The venue for the San Jacinto Shakespeare Festival is the Ramona Bowl in Hemet. The Ramona Bowl is also the home of the Ramona Pageant; performed annually (since 1923!), it tells, through the experiences of a half-Indian woman (named Ramona, in case you were wondering), the story of the mistreatment of the Indians when the Americans started coming to California en masse in the 1850s.


As we got our programs and went to sit down, it was getting quite dark, and there was a nearly-full moon shining brightly just above the point where the two hills came together. It was quite a lovely sight, and I remarked to Gary that I thought it seemed an ideal setting for the story of The Tempest, which (as you ought to know) takes place on an almost deserted island. I believe that was the last positive comment I made.

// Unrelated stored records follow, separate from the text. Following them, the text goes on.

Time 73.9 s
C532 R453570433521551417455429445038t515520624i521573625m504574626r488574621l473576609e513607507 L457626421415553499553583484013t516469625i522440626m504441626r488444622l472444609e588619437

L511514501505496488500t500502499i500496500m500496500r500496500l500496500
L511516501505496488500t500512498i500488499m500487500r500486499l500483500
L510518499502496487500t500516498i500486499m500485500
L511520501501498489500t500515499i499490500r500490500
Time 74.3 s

I don't want to be nitpicky and complain about every little thing that was wrong. It will give you an idea of how wrong things were, though, when I tell you that, just before the play began, some fellow came out and told the audience that there would be no doublets in the costuming this year, that it was a "concept" production. I never did figure out what the concept was. It looked kind of like a "there's no budget for costumes" concept, but I can't be sure, because Prospero, dressed in slacks and a blue buttoned shirt, sometimes sported a very dashing Dracula cloak. Anyway, this concept, combined with some very amateurish acting and garbled delivery of the language, made me happy that the play was only two hours long, including the intermission.

Not everything was horrible. The fellow who played Prospero did pretty well, except he kept saying "uh..." between lines or in the middle of his lines, like maybe he was trying to make it sound more like natural speech. There were some interesting things, too. The character of Trinculo was renamed Trincula and played by a young woman with a kind of Betty Boop voice. (Incidentally, the characters of King Alonso and Sebastian were also changed to Queen Alonsa and...Sebastian! "Not Sebastiana?" I asked myself. Sadly, I had no answer.) Anyway, Trincula was engaged in a lot of physical humor with Stephano and Caliban, which was funny at times (I laughed), but she kept shuffling around in quick mincing steps wherever she went, and that confused me.

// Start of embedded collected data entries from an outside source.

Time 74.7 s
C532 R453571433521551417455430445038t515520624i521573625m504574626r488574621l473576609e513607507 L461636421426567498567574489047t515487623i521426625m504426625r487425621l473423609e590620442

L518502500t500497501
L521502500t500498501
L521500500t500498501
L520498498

Caliban looked like a giant human-headed iguana wearing a cutaway trenchcoat, and sounded like Peter Lorre. Stephano, dressed sort of like a disco dancer, rolled around in the dust a lot - he was drunk, you see, and apparently he took his characterization seriously because I heard him make some pretty egregious errors in his speeches. For instance, when he should have said "How now shall this be compass'd?", he said "HOW garble garble this be comPASSED?" And then, a moment later, he was supposed to say, "Trinculo and thyself shall be viceroys. Dost thou like the plot, Trinculo?" But instead he said, "Thee and Trincula shall be viceroys. How does thee like the plot, Trincula?" The director may have had a concept for the play, but Stephano had no concept of Shakespearean English.

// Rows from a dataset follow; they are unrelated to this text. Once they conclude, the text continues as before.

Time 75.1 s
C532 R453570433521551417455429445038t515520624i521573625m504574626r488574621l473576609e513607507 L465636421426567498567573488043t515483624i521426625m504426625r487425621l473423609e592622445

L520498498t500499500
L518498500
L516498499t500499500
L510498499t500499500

During the intermission, I heard some people talking a couple of rows behind me. I didn't really pay any attention to their conversation, because they weren't talking about The Tempest, until one of them, a young man, said rather insistently and with obvious scorn for his companion, "...based on a play by Robert Greene called Rosalind! What are you talking about?!"

I wondered what he was talking about. If he meant Rosalynde - a source of Shakespeare's play, As You Like It - that was a novel, not a play, and it was by Thomas Lodge, not Robert Greene. Or perhaps that's what he was trying to tell his friend. Apparently errors abounded in the audience as well as among the cast. At any rate, I found their conversation much more intriguing than what was happening onstage at the Ramona Bowl.

When it was over, I reflected again on the need for more widespread Shakespearean theatrical training in this country. And on where I need to go and how much I have to pay to find decently performed Shakespeare. And on how seldom I see a seductive attitude on stage carried off convincingly. And on why ingenues always look and sound so vapid. And on what a real iguana would look like in a little coat.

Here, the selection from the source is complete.